Left to Right, Gorgeous Gordon, Delectable Diane and Gregarious Guy. All proving that, yes, morris dancing gives you calf muscles that will rival those of football players. Personally, I just find it makes it difficult to buy knee high boots to fit. However, I have dinky feet.
Of, course, if it's a slightly fairy-like party, you have to dress up in the spirit of things. Jameson is quite, quite wonderful, and got me safely home despite a bit of an accident involving some red wine, and all the compromising photographs. I haven't posted all of them.

Meanwhile, the wand was something that every girl wanted to pose with. And every boy was mesmerised by. I mean, it sparkles and flashes (and falls to bits, but that's beside the point. It is now held together with sticky tape. I still love it to bit. Yes, the girl standing in the background having a drink is wearing a wedding dress. I mean, you have to get the wear out of the things).
This wasn't to say that a degree of debonair sophistication wasn't lent to the proceedings (when I wasn't learning the rude version of "Green Grow the Rushes", or enjoying the best, close harmony, version of "Oh you'll never get to heaven" that I've ever sung, ever ever ever. And probably ever will). Even if we were eating asparagus. Some men know how to open champagne bottles. They're born knowing how. You'll have to just believet that it's champagne. An empty bottle of Coats do Roam got in the way.
And, then, there's the Rugby. Totally out of chronological order. For which I apologise profusely.
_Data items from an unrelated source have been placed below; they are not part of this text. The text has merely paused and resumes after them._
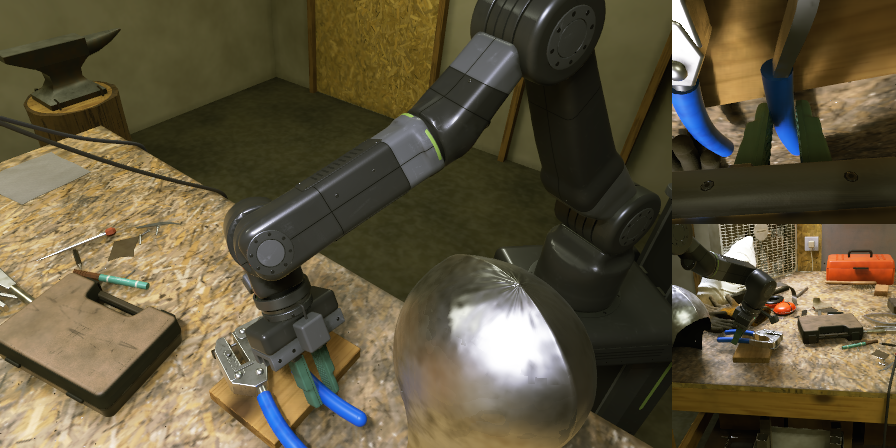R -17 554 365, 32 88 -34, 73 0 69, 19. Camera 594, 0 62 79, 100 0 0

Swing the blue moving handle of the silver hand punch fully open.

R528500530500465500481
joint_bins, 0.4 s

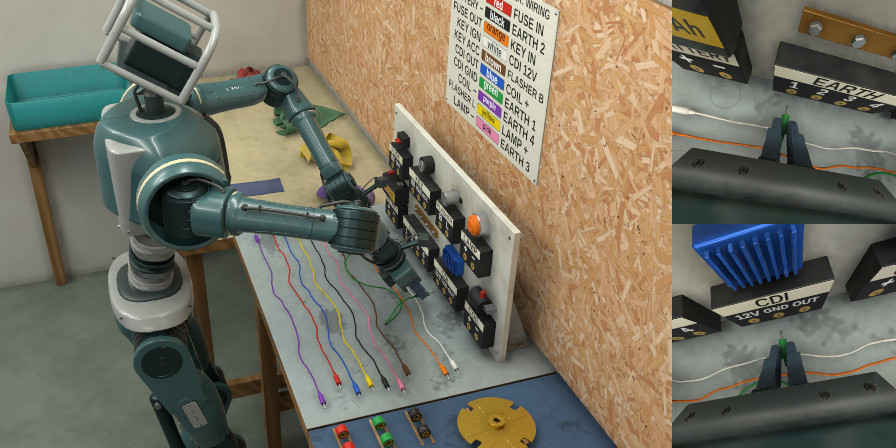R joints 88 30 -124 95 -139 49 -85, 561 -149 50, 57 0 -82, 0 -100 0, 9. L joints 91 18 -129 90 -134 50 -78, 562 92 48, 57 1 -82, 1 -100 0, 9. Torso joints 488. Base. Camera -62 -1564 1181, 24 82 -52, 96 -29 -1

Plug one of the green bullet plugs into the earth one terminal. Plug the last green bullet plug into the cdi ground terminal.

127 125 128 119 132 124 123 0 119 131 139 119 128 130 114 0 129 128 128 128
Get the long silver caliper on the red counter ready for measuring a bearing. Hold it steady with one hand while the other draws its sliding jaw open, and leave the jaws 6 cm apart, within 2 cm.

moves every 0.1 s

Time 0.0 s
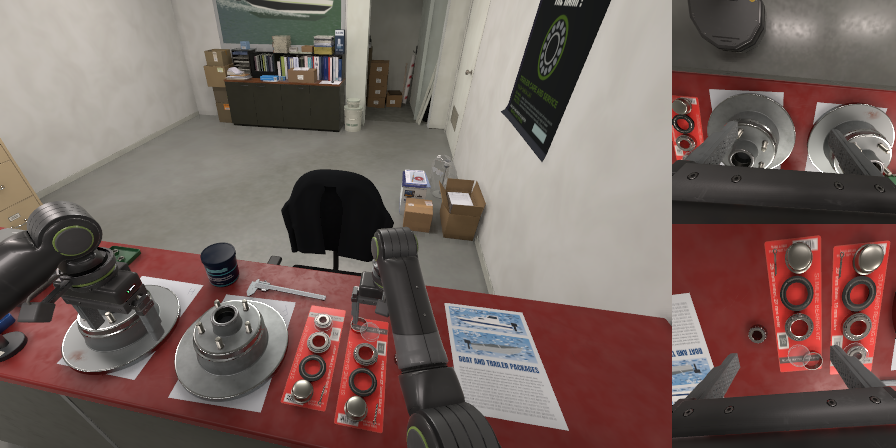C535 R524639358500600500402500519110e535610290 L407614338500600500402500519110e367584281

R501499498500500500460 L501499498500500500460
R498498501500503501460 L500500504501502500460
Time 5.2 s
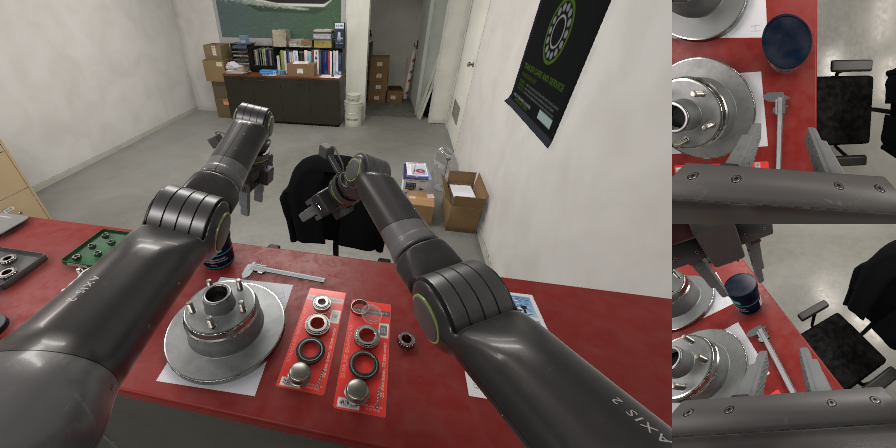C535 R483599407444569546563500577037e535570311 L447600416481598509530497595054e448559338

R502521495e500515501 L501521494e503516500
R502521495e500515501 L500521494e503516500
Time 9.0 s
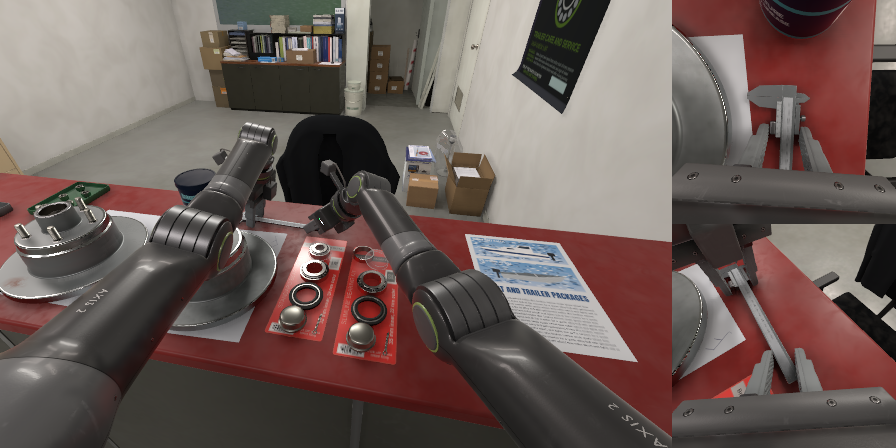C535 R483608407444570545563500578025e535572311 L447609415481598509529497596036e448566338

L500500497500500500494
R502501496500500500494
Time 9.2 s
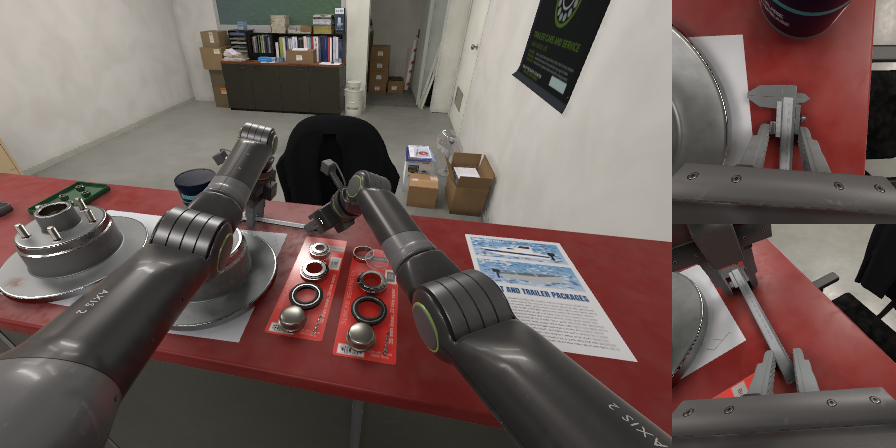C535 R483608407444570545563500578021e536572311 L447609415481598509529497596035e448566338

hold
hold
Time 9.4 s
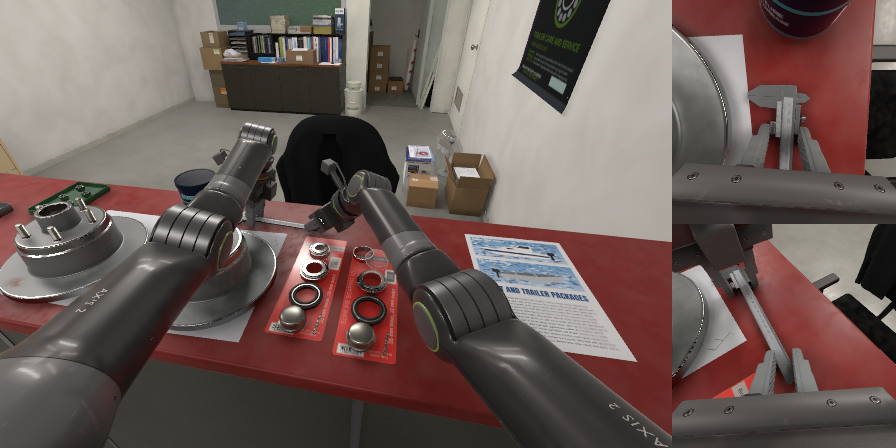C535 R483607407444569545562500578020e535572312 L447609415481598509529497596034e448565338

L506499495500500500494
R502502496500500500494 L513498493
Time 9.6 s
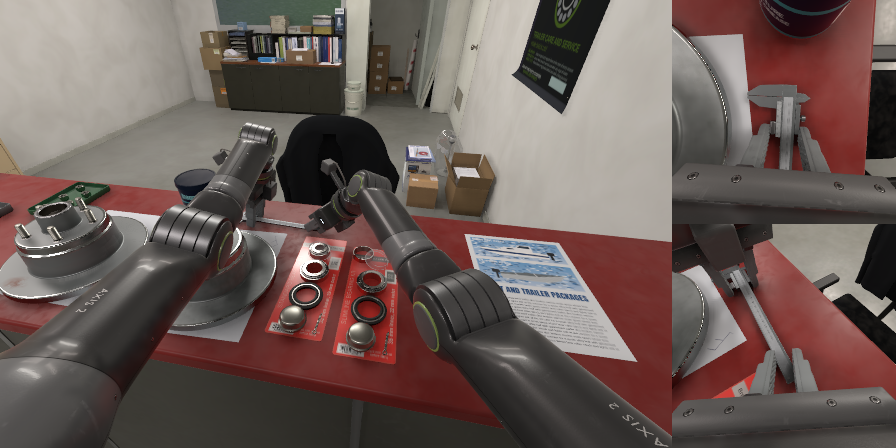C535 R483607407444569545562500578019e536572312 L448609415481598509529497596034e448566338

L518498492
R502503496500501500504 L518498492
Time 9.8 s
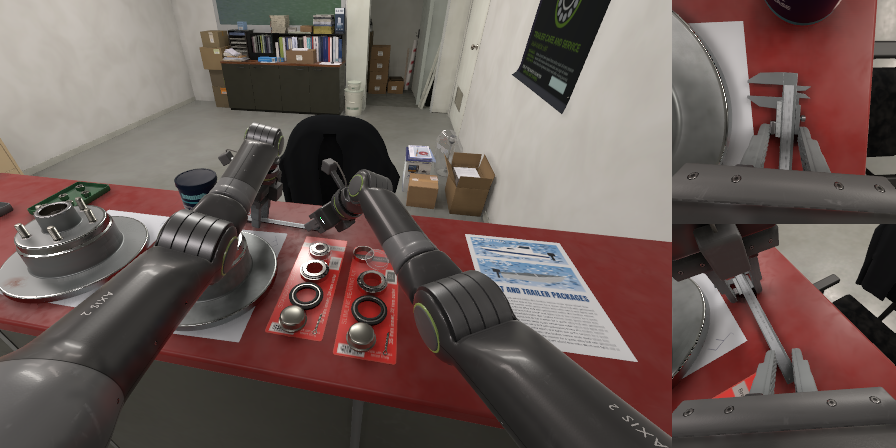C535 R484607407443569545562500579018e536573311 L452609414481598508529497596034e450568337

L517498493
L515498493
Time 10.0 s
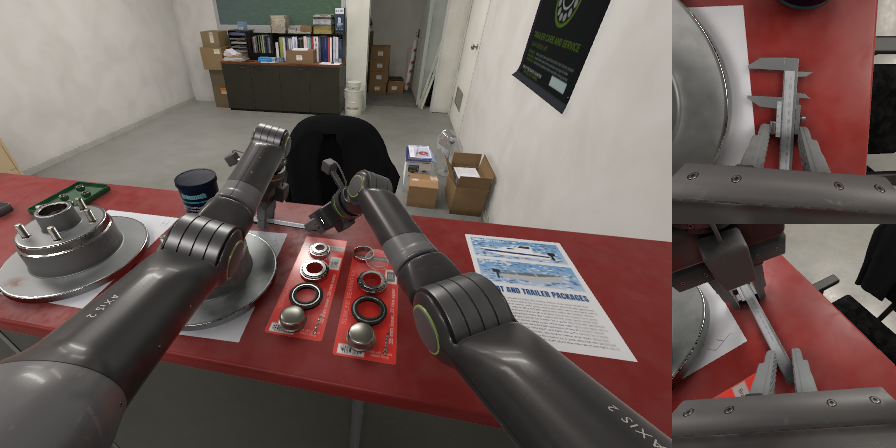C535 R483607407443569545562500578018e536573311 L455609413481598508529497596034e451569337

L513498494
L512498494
Here. Have some knitting (Friday night) to distract you from all those hairy legs and what has been described as 'the best bunch of bums I've seen in ages'.
The best bunch of bums that Fiona's seen in ages (this is one of the few bons mots I can remember).
Just look at them. The whole point of rugby is that it's kinda like male mud wrestling (Eff's description this morning, with hangover, bravely trying not to get hypothermia. It was a little heavy for both of us, drink wise, last night). There's a distinct lack of mud here. Today, there was lots of mud. Lots of falling over. I did not take pictures. There was no point.
However, I am considering an alternative career in sports' photography. I got some corkers, and without the benefit of a long distance lens. I rock. I am amazing. I hope that my photos are featured on the team website, or in presentations, or something.
OK. The photo pixies were with me. Sometimes. The bottom photo is one of those ones where I think the pixies ought to have been with me, but when they blatently weren't. The sun had gone in at that point (minature cloud). It was cold. It was colder today. And it started raining after I left.
OK. I must stick things down.
xxx



Comments (3)
So rugby isn't just some weird homoerotic bonding ritual? I can't believe I have been wrong about it for so many years...
The knitting pic looks good! I should have some up by tomorrow...
Great to see some photos! Looks like a great party....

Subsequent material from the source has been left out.